Dans la foulée, elle assène que lorsque la compétition des idées cède progressivement la place aux batailles à armes inégales, aux controverses permanentes sur la légitimité des acteurs et aux obstacles qui épuisent les organisations, au point que des responsables politiques doivent consacrer davantage d’énergie à défendre leur droit d’exister qu’à défendre leur projet de société.

“nous ne sommes plus dans une compétition politique normale”. A la fin, ce n’est plus seulement l’adversaire que l’on affaiblit: c’est l’engagement politique lui-même que l’on finit par étouffer. Bien plus, “un
adversaire politique doit être combattu politiquement par les idées, par le bilan, par le programme et, finalement, par les urnes. Voilà la dignité de la politique”. Un parti politique n’est pas un ennemi de l’État. Un opposant n’est pas un ennemi de la République: bien au contraire, “contester un régime en place depuis des décennies qui manifeste à n’en plus finir, des signes alarmants de mal gouvernance institutionnelle, est un acte de bravoure qui signifie aimer le Cameroun”.

A Maurice Kamto et aux militants du Mrc

Aux militants du Mrc, comme à ceux de toutes les formations politiques, “je dis: ne laissez pas les difficultés de la politique camerounaise transformer votre engagement en résignation. Notre pays aura besoin de toutes ses forces politiques et de toutes ses générations pour construire la prochaine étape de son histoire.”

S’adressant à Maurice Kamto, comme à Mamadou Mota, elle témoigne son respect républicain pour les décisions qu’ils ont estimé devoir prendre.

“L’histoire appréciera les choix des uns et des autres”.

soutient-elle. Elle confie que l’état de la démocratie camerounaise la préoccupe.

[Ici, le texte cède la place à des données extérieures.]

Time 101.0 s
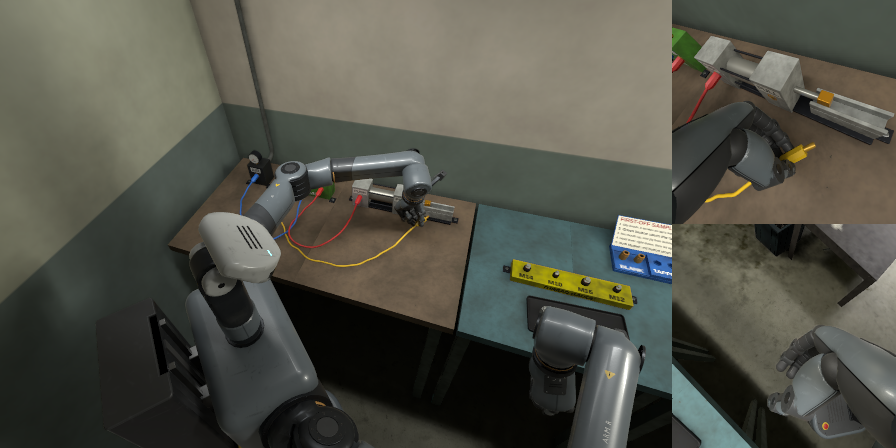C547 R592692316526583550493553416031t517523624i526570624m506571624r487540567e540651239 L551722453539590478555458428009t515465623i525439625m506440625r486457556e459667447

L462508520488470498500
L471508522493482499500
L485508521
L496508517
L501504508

“La question qui se pose désormais à nous tous est de savoir ce que nous voulons collectivement en faire”.

résume -t-elle. Elle rassure qu’à l’Udc, on veut une République dans laquelle personne n’a besoin de disparaître pour que l’autre puisse exister, où personne n’a besoin de se taire pour préserver les siens et où le pouvoir se conquiert par la confiance du peuple et se perd lorsque cette confiance n’est plus là.

Pour terminer, “le Cameroun mérite que nous fassions de la politique: la vraie, l’authentique. Pour qu’une vision affronte une autre, qu’un bilan soit confronté à un projet et qu’au terme du processus, le peuple camerounais exerce pleinement son droit de décider.”

Cette sortie de l’’honorable Tomaïno Ndam Njoya qui s’adresse avant tout à ses concitoyens, est en réalité un appel à la solidarité nationale pour la protection de la pratique saine de la démocratie.